Guide
DevOps
HTTP
Networking

HTTP Headers Explained for Developers and DevOps

HTTP headers are key-value pairs sent alongside every request and response. They control caching, authentication, content negotiation, browser security policies, and how load balancers and CDNs route traffic — making them essential knowledge for debugging APIs and deploying production services.

TL;DR

  • • HTTP headers are metadata attached to every request and response — they are not part of the body.
  • Request headers describe the client, what it accepts, and how to authenticate.
  • Response headers describe the server's reply: content type, caching rules, security policies, redirects.
  • • Missing or incorrect headers cause the most common API debugging headaches: CORS failures, cache misses, auth errors.
  • • Security headers (CSP, HSTS, X-Frame-Options) must be set explicitly — they are not added automatically.
  • • Use the HTTP Header Analyzer to parse and audit any raw header block in your browser.

What HTTP Headers Are

Every HTTP request and response consists of two parts: a header section and an optional body.

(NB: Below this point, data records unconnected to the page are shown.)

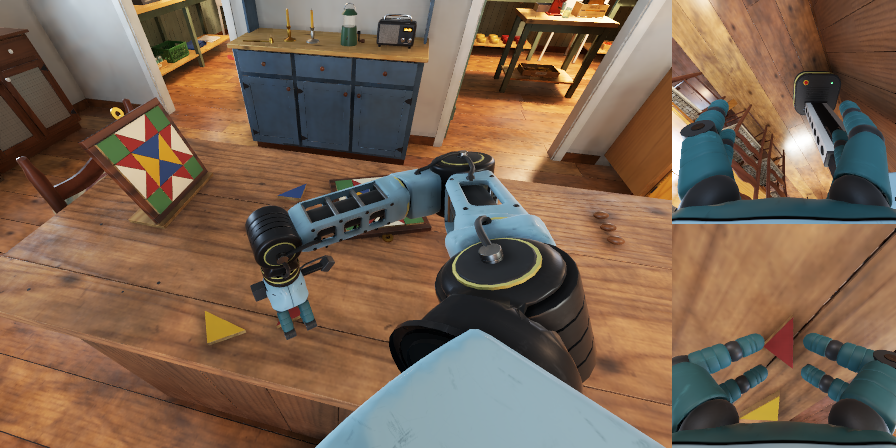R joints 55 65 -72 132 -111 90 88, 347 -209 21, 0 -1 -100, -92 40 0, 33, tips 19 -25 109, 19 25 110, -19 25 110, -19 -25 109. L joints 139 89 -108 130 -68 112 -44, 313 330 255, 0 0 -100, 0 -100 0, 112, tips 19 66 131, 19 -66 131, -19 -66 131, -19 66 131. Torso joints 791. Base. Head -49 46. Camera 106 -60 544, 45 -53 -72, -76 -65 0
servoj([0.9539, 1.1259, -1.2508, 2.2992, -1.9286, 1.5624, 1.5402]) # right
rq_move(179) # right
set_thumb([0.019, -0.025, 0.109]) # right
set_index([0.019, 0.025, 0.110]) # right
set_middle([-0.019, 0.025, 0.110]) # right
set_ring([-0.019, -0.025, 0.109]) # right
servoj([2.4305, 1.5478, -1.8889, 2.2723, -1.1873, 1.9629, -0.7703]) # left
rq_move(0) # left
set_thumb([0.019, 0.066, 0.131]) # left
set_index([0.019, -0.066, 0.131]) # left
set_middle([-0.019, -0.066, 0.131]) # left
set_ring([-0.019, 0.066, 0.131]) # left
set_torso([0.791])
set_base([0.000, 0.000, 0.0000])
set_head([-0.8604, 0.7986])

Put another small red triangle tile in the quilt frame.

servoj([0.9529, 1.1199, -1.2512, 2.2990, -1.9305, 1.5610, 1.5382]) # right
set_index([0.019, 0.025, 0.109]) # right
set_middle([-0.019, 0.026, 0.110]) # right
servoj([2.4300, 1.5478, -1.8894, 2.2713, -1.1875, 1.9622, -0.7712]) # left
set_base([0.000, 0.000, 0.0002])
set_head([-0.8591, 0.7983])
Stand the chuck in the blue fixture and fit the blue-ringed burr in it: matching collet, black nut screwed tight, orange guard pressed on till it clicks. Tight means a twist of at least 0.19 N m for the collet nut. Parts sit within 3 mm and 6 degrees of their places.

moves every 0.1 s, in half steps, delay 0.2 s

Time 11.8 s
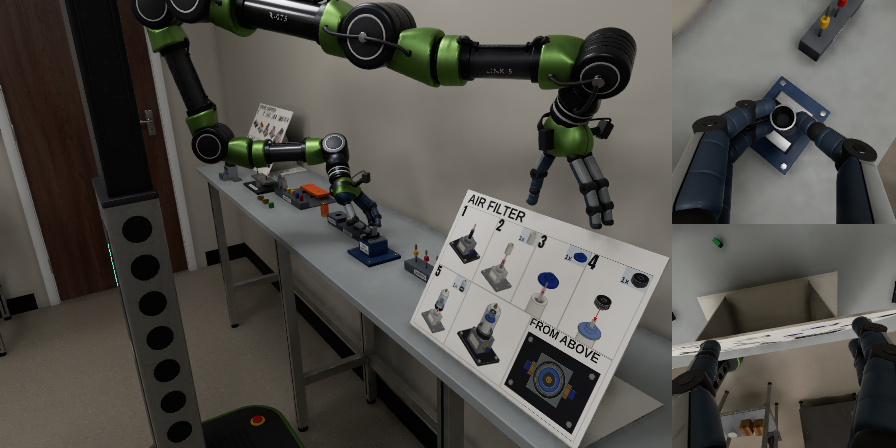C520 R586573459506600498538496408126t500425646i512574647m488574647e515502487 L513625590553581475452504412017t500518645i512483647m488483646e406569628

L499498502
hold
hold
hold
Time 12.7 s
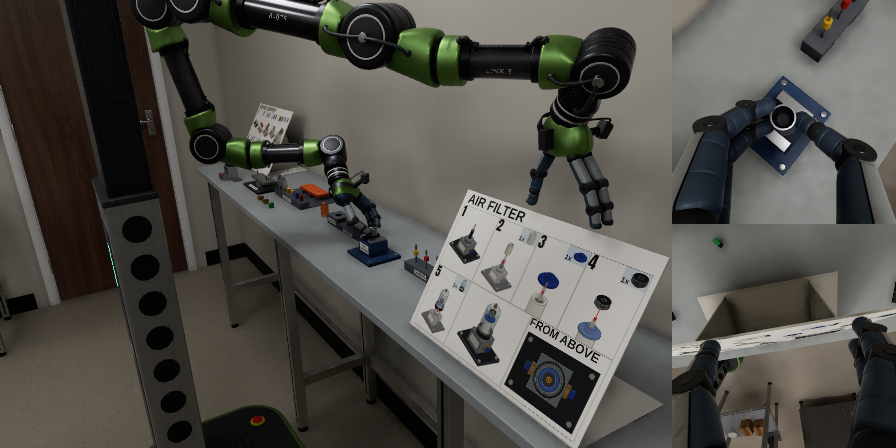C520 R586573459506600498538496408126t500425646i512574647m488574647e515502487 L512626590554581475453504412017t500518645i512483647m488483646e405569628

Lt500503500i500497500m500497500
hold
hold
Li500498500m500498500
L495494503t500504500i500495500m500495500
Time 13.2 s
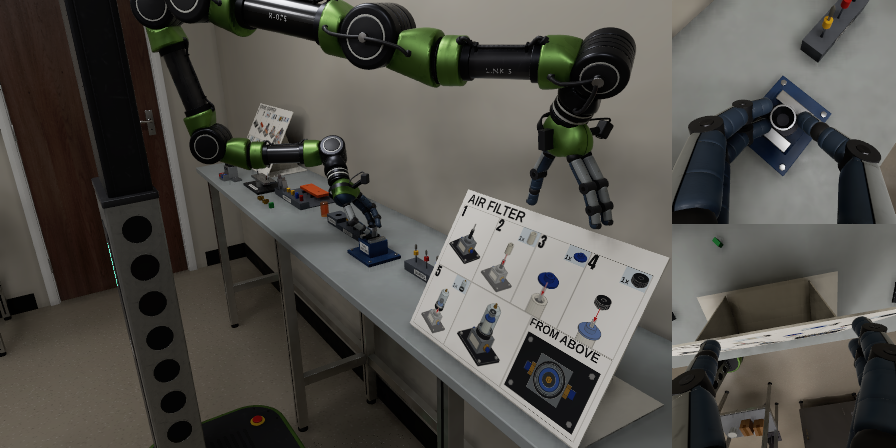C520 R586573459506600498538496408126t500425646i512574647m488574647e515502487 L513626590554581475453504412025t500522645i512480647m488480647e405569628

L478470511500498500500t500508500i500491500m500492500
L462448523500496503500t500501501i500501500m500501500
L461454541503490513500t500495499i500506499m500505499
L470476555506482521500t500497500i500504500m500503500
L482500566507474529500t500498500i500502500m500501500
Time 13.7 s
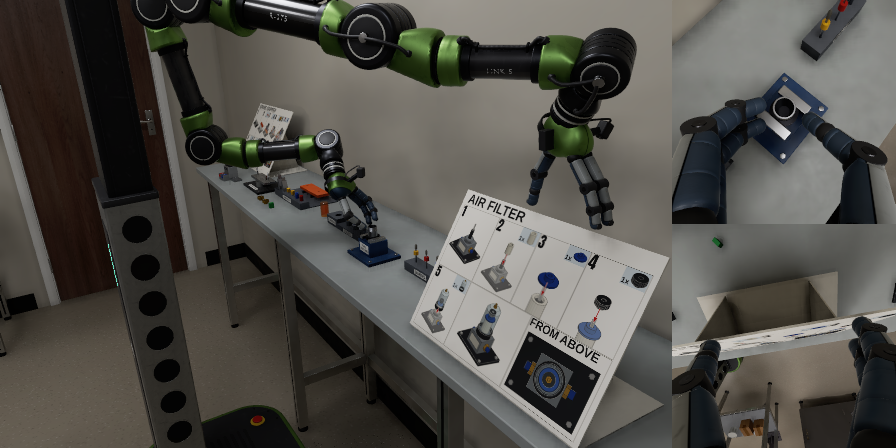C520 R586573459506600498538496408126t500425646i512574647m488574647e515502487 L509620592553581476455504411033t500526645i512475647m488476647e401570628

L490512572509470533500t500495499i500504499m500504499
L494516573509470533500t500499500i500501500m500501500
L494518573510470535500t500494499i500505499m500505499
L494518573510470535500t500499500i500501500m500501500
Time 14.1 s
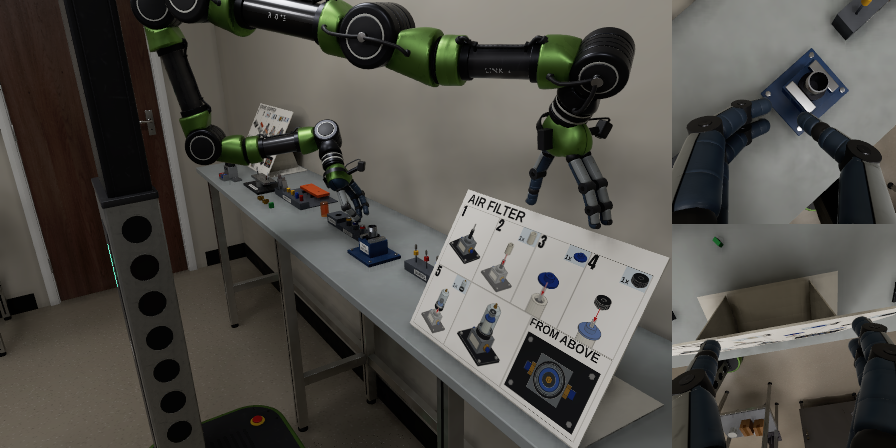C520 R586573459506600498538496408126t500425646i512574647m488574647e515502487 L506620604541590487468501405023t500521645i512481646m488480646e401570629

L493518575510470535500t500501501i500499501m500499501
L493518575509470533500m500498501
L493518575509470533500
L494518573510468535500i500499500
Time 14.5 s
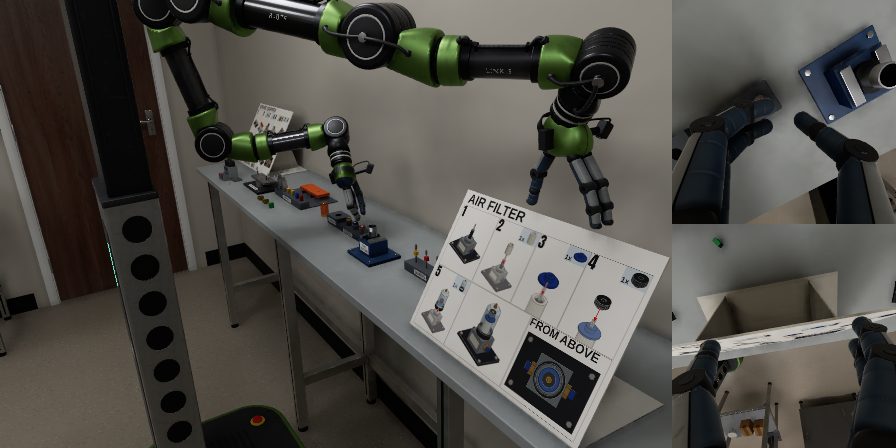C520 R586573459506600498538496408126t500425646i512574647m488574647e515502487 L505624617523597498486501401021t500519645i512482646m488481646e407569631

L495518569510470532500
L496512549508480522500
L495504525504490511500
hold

Headers are newline-delimited key-value pairs sent before the body. They instruct the client and server how to handle the exchange — without being part of the content itself.

Headers follow the format Header-Name: value. Names are case-insensitive. Multiple headers with the same name are valid in HTTP/1.1 (treated as a comma-separated list for most headers, but handled differently for Set-Cookie).

Request headers are sent by the client (browser, API consumer, CLI tool) to the server. They carry authentication credentials, describe what content formats are acceptable, specify the target host, and provide browser/device information.

Response headers are sent by the server back to the client. They describe the content being returned, set caching rules, instruct the browser to apply security policies, redirect to another URL, or set cookies for subsequent requests.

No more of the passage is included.